I have created a test sheet, and was accruing based on these conditions for the first and started on the second set of rules (for years 3+).
However when I accrue to the max of 72 hours on the first policy, it no longer accrues correctly if they used vacation and fall under the 72 hours cap again.
I know this is a overcomplicated policy, but that is what the company wants and they will not budge.... Any help or advice is appreciated. I know my sheet isn't great.. but I'm trying options.
Below is the equation I used for the 90 day:
=IF(F2<TODAY()-90, F2+90, "90 Day Period")
Then to get the first day of the month after I used:
=IF(G2="90 Day Period","N/A",DATE(YEAR(G2),MONTH(G2)+1,1))
I tried using for the accrual of the first rule (but it has issues...):
=IF(N2="N/A","N/A",IF(N2<=36,MIN(72,((N2*4)-P2),72),(72-P2)))
For second rule:
=IF(AND(N2>36,N2<=72),MIN(122.4,((N2-36)*6.8)+Q2-S2),0)
Let
column A EmpName
column B EntryDate
Column C DaysSpent for the current month
Column D capped Accruel buffer at end of month
repeat Columns C and D month after month
example
01-Sep-2013 01-Oct-2013
EmpName EntryDate spent buffer spent buffer ... etc ...
.-------.-----------.-----------.------.-----------.------.

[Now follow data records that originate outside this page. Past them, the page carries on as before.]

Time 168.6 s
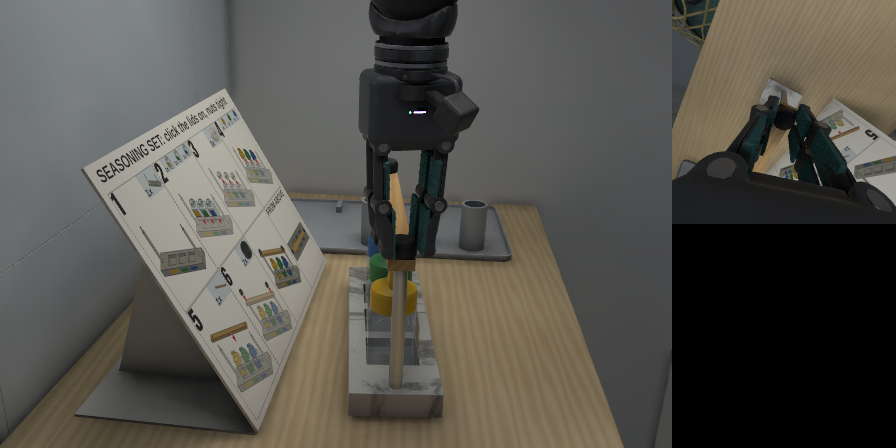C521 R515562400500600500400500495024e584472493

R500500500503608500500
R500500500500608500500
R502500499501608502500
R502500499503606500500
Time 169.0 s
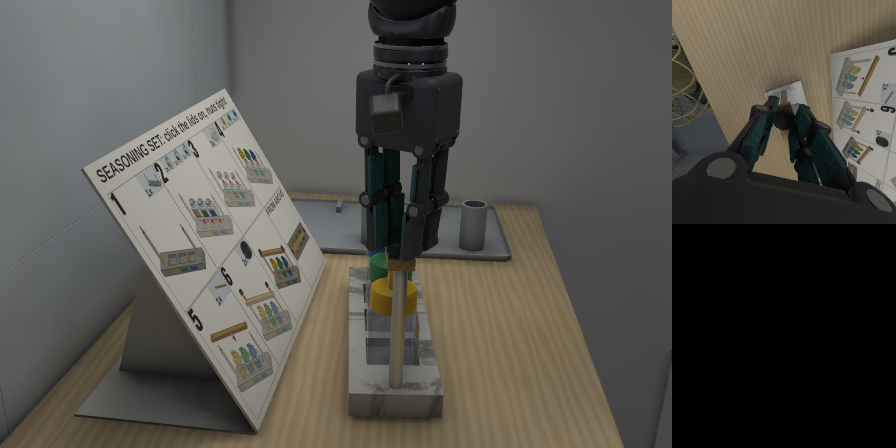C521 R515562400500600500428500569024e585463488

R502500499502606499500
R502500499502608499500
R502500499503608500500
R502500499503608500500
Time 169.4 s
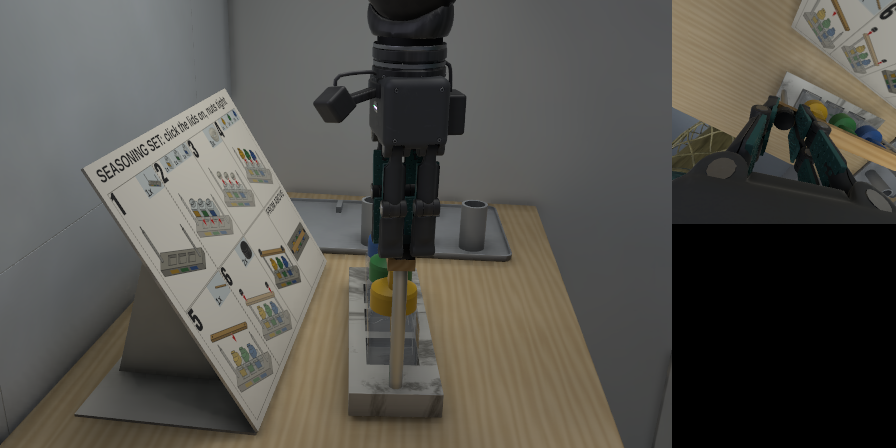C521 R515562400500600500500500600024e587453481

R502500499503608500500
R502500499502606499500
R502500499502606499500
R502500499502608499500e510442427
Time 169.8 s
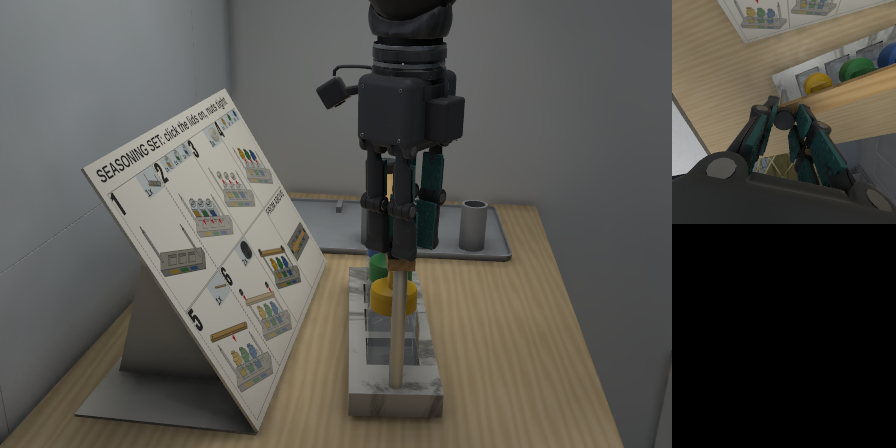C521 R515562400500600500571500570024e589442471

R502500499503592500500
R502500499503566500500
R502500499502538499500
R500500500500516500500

me 01-Jan-2010 0 12 0 18.8
you 01-Jun-2013 0 4 0 4
In order not to get spaghetti formulas I recommend to create some user defined functions in VBA, like
Function GetCap(EntryDate, ThisDate) As Single
Function GetMonthly(EntryDate, ThisDate) As Single
By experience it's easier to debug/maintain 2-3 nested If's or Select Case's in VBA than 92 character long formulas with no blanks, no comments etc. in the sheet. Should the business logic change, there's one code block to review - instead of dozens/hundreds of formula in a sheet that has grown for 3x12 months x 50 users.
The above functions may want the help of e.g.

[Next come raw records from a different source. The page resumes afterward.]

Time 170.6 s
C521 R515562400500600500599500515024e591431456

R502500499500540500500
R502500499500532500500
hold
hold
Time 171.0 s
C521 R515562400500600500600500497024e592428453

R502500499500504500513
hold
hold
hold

Function EndOfMonth(MyDate) as Date
Function BeginOfNextMonth(MyDate) as Date
so that in the sheet you just
manually enter hours spent month after month
calculate new buffer as = MIN([oldbuffer] - [Spent] + GetMonthly(...), GetCap(...))
carefully use relative/absolute addressing to make the formula "copyable" across columns/rows, e.g.
row-absolute on ThisDate got from the header when copying downwards
column-absolute on EntryDate for each Emp when copying rightwards
You can of course use =GetCap(...) and =GetMonthly(...) directly in cells of your sheet to display intermediate results and for debugging purposes.
Be carefull when you compare dates
Tips:
3 years later is not always 365x3 days later
check what the VBA DateSerial() functions does for months > 12 and months < 0
the end of next month always is the first days of 2 months ahead minus 1 ... even in February of a leap year ggg
and post more questions if you get stuck on these functions.